Geboes K, De Wolf-Peeters C, Rutgeerts P, Vantrappen G, Desmet V
Dis Colon Rectum. 1978 Sep;21(6):420-5. doi: 10.1007/BF02586719.
Submucosal tumors of the colon are rare and require alertness on the part of the physician for early diagnosis. These tumors may not cause symptoms before attaining large size. In most cases the clinical histories are atypical. Because of the possibility of malignancy, adequate diagnosis and treatment are necessary. This report deals with 25 cases of submucosal tumors of the colon. The tumor series included seven leiomyomas, one granular-cell myoblastoma, two leiomyosarcomas, seven carcinoid tumors, six lipomas, one lymphangioma, and one neurofibroma. Five of the tumors were asymptomatic. The endoscopic appearances of the tumors, although not diagnostic, may give some indications as to their natures. Endoscopic removal is possible, although it is indicated for high-risk patients only. Because submucosal tumors may be malignant, and because differentiation from secondary tumors (metastases) or tumor-like lesions is difficult without histologic examination, complete removal of the tumor is the treatment of choice.

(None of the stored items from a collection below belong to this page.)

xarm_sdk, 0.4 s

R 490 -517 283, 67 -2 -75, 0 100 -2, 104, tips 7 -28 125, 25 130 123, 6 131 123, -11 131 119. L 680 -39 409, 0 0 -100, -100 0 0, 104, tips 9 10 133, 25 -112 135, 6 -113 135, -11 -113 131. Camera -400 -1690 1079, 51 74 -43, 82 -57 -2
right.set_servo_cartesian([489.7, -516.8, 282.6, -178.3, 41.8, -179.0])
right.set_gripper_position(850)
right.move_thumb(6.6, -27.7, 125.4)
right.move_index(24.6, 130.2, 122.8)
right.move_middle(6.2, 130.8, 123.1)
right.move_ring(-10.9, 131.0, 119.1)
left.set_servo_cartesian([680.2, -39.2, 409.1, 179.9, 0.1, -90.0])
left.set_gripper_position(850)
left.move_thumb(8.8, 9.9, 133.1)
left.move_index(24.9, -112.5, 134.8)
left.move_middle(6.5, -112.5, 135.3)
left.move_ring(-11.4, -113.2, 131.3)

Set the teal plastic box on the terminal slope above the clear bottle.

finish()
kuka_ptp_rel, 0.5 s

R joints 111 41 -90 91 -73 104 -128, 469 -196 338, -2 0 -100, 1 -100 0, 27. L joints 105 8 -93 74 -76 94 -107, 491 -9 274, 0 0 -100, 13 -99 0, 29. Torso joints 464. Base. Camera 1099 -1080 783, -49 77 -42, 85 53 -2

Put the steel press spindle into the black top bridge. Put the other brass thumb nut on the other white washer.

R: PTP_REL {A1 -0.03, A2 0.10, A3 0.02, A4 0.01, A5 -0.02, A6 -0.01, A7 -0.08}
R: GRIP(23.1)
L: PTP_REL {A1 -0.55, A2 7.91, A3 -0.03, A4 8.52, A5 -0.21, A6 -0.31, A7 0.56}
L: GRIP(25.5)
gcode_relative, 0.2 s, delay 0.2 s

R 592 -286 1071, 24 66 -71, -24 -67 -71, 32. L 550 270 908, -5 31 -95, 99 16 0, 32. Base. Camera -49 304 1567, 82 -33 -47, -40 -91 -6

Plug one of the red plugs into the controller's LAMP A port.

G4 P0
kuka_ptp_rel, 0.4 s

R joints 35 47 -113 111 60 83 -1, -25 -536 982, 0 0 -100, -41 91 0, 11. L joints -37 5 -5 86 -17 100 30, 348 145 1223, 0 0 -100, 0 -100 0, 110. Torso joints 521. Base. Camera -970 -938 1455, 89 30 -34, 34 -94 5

结肠黏膜下肿瘤较为罕见,需要医生保持警惕以便早期诊断。这些肿瘤在长得很大之前可能不会引起症状。在大多数情况下,临床病史并不典型。由于存在恶变的可能性,进行充分的诊断和治疗很有必要。本报告涉及25例结肠黏膜下肿瘤。肿瘤系列包括7例平滑肌瘤、1例颗粒细胞瘤、2例平滑肌肉瘤、7例类癌肿瘤、6例脂肪瘤、1例淋巴管瘤和1例神经纤维瘤。其中5例肿瘤无症状。肿瘤的内镜表现虽然不能确诊,但可能会对其性质提供一些线索。内镜切除是可行的,不过仅适用于高危患者。由于黏膜下肿瘤可能是恶性的,而且在没有组织学检查的情况下很难与继发性肿瘤(转移瘤)或肿瘤样病变相鉴别,所以完整切除肿瘤是首选的治疗方法。